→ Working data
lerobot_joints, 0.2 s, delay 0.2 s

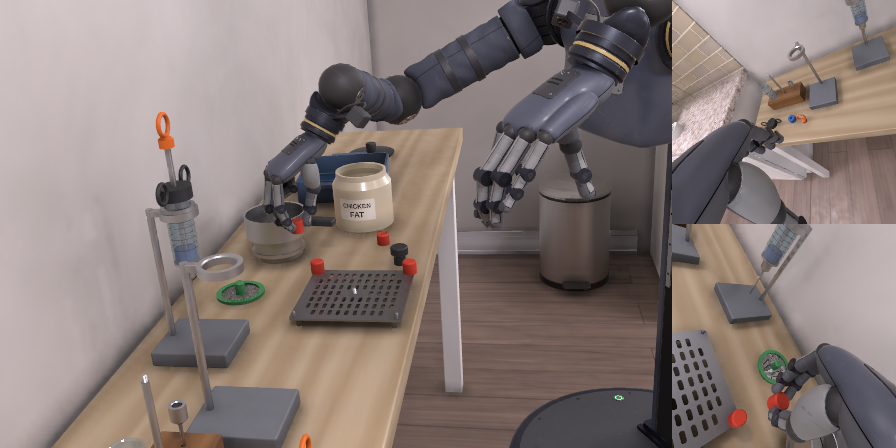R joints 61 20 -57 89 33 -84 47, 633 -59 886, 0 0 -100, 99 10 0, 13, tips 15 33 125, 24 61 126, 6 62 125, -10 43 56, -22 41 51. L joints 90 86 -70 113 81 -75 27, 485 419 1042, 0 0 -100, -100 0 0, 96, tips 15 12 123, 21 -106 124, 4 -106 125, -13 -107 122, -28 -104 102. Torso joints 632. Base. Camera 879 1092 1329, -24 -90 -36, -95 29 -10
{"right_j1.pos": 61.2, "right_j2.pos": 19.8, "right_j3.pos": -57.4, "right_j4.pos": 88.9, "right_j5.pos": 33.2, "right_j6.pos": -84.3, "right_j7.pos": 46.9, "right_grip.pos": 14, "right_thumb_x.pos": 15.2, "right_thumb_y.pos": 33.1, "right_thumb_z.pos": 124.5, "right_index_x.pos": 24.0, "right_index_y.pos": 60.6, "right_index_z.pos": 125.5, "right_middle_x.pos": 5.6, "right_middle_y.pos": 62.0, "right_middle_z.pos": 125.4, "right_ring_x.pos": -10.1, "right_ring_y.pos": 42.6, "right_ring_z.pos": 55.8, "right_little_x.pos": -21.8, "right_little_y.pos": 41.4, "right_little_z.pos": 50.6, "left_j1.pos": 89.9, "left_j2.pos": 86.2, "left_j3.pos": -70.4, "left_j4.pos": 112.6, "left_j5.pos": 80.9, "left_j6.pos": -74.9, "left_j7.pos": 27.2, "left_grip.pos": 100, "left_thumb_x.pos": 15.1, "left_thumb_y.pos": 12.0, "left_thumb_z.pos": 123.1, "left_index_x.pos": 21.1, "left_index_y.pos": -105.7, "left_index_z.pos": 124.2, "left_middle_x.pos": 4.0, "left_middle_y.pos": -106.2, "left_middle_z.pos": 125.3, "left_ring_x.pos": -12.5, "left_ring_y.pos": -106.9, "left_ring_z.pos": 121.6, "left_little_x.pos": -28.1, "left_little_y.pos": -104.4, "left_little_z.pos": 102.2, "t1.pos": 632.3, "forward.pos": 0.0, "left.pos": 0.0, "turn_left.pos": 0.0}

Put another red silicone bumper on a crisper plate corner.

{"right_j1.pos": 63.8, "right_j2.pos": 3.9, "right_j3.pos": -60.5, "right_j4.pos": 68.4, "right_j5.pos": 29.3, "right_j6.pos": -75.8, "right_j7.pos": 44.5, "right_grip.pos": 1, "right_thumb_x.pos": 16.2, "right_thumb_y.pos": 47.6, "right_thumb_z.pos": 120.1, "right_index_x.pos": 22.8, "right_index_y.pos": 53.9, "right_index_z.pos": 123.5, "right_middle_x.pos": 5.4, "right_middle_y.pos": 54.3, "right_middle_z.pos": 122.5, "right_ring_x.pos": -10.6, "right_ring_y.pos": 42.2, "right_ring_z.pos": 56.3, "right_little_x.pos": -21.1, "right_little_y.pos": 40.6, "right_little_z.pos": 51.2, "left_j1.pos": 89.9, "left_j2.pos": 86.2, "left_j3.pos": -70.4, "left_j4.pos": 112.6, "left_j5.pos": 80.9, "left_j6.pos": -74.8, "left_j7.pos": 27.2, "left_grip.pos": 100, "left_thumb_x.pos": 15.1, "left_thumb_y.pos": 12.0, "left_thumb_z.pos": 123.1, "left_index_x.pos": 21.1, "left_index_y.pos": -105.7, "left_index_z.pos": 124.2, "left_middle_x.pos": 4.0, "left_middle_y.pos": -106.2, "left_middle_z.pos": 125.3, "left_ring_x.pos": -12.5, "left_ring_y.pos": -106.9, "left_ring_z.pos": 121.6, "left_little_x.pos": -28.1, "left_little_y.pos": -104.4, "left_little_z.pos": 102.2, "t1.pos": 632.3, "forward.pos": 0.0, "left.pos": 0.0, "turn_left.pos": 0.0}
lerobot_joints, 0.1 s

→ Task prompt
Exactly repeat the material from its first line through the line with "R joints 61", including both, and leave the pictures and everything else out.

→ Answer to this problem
lerobot_joints, 0.2 s, delay 0.2 s

R joints 61 20 -57 89 33 -84 47, 633 -59 886, 0 0 -100, 99 10 0, 13, tips 15 33 125, 24 61 126, 6 62 125, -10 43 56, -22 41 51. L joints 90 86 -70 113 81 -75 27, 485 419 1042, 0 0 -100, -100 0 0, 96, tips 15 12 123, 21 -106 124, 4 -106 125, -13 -107 122, -28 -104 102. Torso joints 632. Base. Camera 879 1092 1329, -24 -90 -36, -95 29 -10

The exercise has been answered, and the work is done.